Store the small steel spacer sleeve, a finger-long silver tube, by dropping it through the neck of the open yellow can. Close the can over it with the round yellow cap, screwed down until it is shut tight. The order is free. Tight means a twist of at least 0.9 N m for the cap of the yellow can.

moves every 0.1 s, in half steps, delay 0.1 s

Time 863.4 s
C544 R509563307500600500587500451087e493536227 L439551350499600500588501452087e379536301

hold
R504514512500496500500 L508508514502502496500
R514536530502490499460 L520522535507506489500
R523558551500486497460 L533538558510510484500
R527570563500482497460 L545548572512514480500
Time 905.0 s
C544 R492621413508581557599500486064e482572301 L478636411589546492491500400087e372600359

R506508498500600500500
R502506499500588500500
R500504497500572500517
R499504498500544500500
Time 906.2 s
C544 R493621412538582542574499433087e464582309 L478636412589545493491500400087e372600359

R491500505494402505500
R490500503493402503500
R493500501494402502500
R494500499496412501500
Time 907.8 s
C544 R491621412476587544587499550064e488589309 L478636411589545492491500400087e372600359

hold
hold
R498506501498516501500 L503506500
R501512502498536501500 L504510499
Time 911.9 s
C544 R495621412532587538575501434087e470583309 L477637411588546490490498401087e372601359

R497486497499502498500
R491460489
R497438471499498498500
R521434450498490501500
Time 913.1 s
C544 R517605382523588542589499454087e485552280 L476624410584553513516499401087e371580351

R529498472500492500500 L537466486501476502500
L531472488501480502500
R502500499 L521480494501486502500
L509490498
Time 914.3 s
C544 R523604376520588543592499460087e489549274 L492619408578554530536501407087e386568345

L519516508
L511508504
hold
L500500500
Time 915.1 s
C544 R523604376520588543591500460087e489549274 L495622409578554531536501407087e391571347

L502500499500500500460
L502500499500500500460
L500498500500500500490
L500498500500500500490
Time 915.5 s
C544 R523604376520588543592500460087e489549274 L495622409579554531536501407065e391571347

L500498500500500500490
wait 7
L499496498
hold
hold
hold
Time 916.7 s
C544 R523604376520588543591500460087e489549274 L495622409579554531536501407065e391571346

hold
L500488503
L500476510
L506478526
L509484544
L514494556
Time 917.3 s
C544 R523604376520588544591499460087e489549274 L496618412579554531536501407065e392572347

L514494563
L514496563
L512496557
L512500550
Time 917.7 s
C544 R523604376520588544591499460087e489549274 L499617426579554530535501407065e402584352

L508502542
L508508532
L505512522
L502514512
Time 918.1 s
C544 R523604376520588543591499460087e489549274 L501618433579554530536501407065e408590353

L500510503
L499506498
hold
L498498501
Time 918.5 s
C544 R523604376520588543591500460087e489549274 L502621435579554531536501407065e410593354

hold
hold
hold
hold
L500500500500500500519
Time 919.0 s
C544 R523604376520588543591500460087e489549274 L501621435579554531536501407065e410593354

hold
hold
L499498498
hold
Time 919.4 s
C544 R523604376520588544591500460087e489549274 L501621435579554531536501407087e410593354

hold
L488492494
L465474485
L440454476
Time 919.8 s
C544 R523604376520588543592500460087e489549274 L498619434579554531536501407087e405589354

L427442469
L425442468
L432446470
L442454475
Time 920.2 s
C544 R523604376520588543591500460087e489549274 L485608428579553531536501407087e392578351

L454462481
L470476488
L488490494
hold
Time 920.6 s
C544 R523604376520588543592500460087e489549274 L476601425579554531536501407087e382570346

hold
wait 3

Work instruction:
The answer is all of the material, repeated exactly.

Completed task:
Store the small steel spacer sleeve, a finger-long silver tube, by dropping it through the neck of the open yellow can. Close the can over it with the round yellow cap, screwed down until it is shut tight. The order is free. Tight means a twist of at least 0.9 N m for the cap of the yellow can.

moves every 0.1 s, in half steps, delay 0.1 s

Time 863.4 s
C544 R509563307500600500587500451087e493536227 L439551350499600500588501452087e379536301

hold
R504514512500496500500 L508508514502502496500
R514536530502490499460 L520522535507506489500
R523558551500486497460 L533538558510510484500
R527570563500482497460 L545548572512514480500
Time 905.0 s
C544 R492621413508581557599500486064e482572301 L478636411589546492491500400087e372600359

R506508498500600500500
R502506499500588500500
R500504497500572500517
R499504498500544500500
Time 906.2 s
C544 R493621412538582542574499433087e464582309 L478636412589545493491500400087e372600359

R491500505494402505500
R490500503493402503500
R493500501494402502500
R494500499496412501500
Time 907.8 s
C544 R491621412476587544587499550064e488589309 L478636411589545492491500400087e372600359

hold
hold
R498506501498516501500 L503506500
R501512502498536501500 L504510499
Time 911.9 s
C544 R495621412532587538575501434087e470583309 L477637411588546490490498401087e372601359

R497486497499502498500
R491460489
R497438471499498498500
R521434450498490501500
Time 913.1 s
C544 R517605382523588542589499454087e485552280 L476624410584553513516499401087e371580351

R529498472500492500500 L537466486501476502500
L531472488501480502500
R502500499 L521480494501486502500
L509490498
Time 914.3 s
C544 R523604376520588543592499460087e489549274 L492619408578554530536501407087e386568345

L519516508
L511508504
hold
L500500500
Time 915.1 s
C544 R523604376520588543591500460087e489549274 L495622409578554531536501407087e391571347

L502500499500500500460
L502500499500500500460
L500498500500500500490
L500498500500500500490
Time 915.5 s
C544 R523604376520588543592500460087e489549274 L495622409579554531536501407065e391571347

L500498500500500500490
wait 7
L499496498
hold
hold
hold
Time 916.7 s
C544 R523604376520588543591500460087e489549274 L495622409579554531536501407065e391571346

hold
L500488503
L500476510
L506478526
L509484544
L514494556
Time 917.3 s
C544 R523604376520588544591499460087e489549274 L496618412579554531536501407065e392572347

L514494563
L514496563
L512496557
L512500550
Time 917.7 s
C544 R523604376520588544591499460087e489549274 L499617426579554530535501407065e402584352

L508502542
L508508532
L505512522
L502514512
Time 918.1 s
C544 R523604376520588543591499460087e489549274 L501618433579554530536501407065e408590353

L500510503
L499506498
hold
L498498501
Time 918.5 s
C544 R523604376520588543591500460087e489549274 L502621435579554531536501407065e410593354

hold
hold
hold
hold
L500500500500500500519
Time 919.0 s
C544 R523604376520588543591500460087e489549274 L501621435579554531536501407065e410593354

hold
hold
L499498498
hold
Time 919.4 s
C544 R523604376520588544591500460087e489549274 L501621435579554531536501407087e410593354

hold
L488492494
L465474485
L440454476
Time 919.8 s
C544 R523604376520588543592500460087e489549274 L498619434579554531536501407087e405589354

L427442469
L425442468
L432446470
L442454475
Time 920.2 s
C544 R523604376520588543591500460087e489549274 L485608428579553531536501407087e392578351

L454462481
L470476488
L488490494
hold
Time 920.6 s
C544 R523604376520588543592500460087e489549274 L476601425579554531536501407087e382570346

hold
wait 3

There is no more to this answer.